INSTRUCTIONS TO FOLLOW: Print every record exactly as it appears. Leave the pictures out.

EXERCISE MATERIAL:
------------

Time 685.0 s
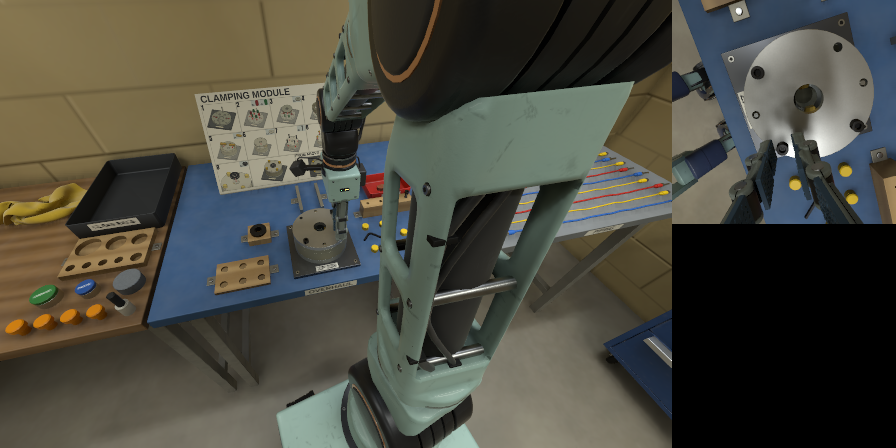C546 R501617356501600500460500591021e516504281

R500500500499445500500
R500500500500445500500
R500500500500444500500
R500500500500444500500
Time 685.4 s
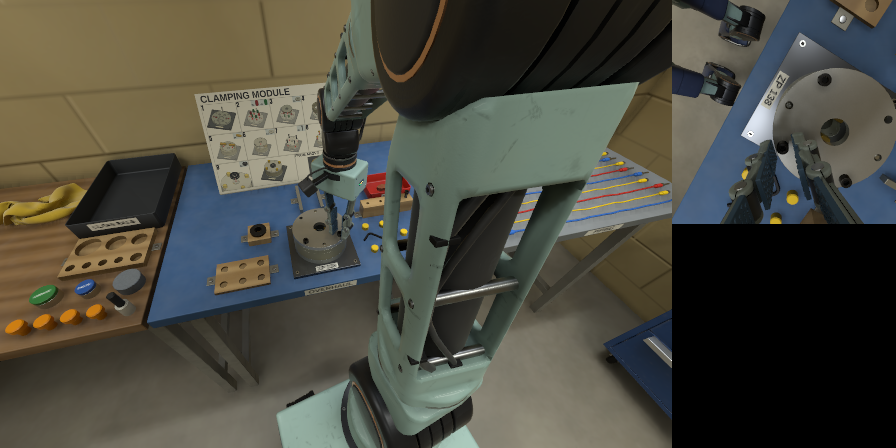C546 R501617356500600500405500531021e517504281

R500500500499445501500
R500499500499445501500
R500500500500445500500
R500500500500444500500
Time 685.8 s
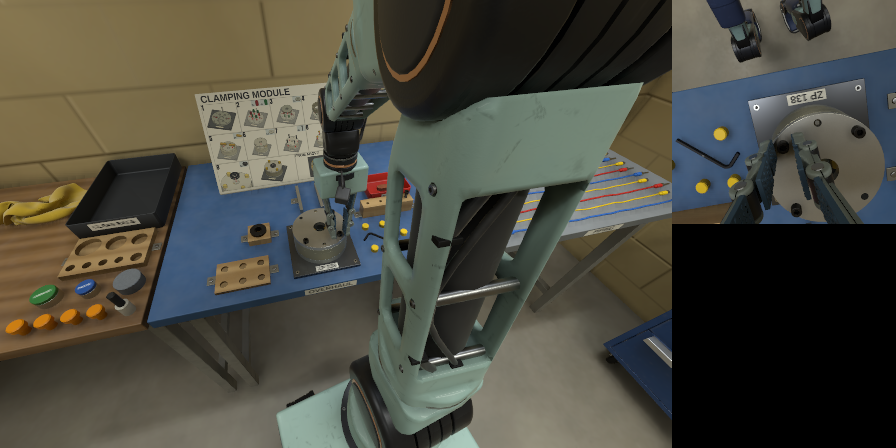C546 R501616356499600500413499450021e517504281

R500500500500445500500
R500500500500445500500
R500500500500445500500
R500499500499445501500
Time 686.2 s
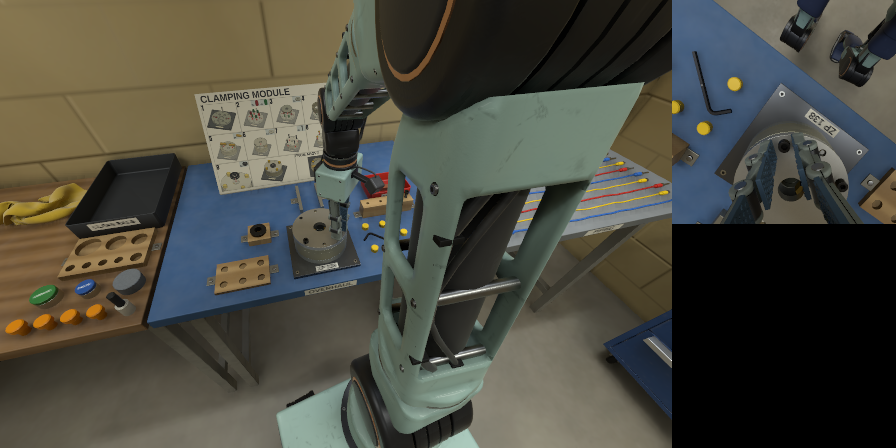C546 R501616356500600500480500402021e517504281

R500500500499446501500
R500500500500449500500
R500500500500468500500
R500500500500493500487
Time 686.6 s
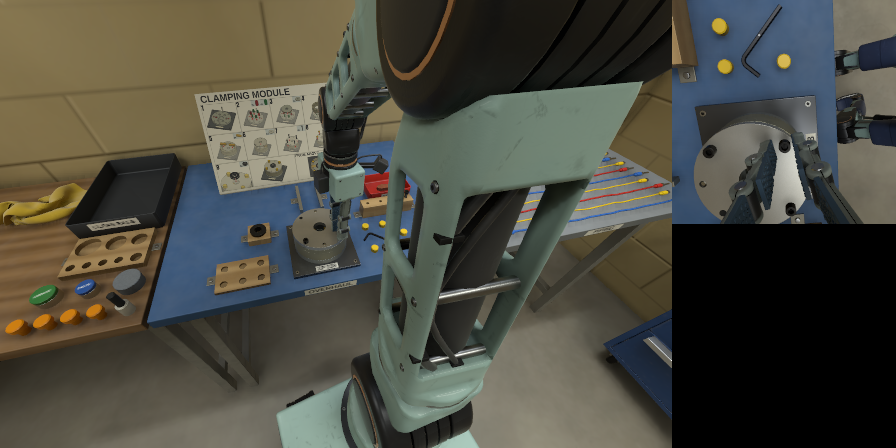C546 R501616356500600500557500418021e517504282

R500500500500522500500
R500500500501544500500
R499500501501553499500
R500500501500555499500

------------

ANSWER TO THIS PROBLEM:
Time 685.0 s
C546 R501617356501600500460500591021e516504281

R500500500499445500500
R500500500500445500500
R500500500500444500500
R500500500500444500500
Time 685.4 s
C546 R501617356500600500405500531021e517504281

R500500500499445501500
R500499500499445501500
R500500500500445500500
R500500500500444500500
Time 685.8 s
C546 R501616356499600500413499450021e517504281

R500500500500445500500
R500500500500445500500
R500500500500445500500
R500499500499445501500
Time 686.2 s
C546 R501616356500600500480500402021e517504281

R500500500499446501500
R500500500500449500500
R500500500500468500500
R500500500500493500487
Time 686.6 s
C546 R501616356500600500557500418021e517504282

R500500500500522500500
R500500500501544500500
R499500501501553499500
R500500501500555499500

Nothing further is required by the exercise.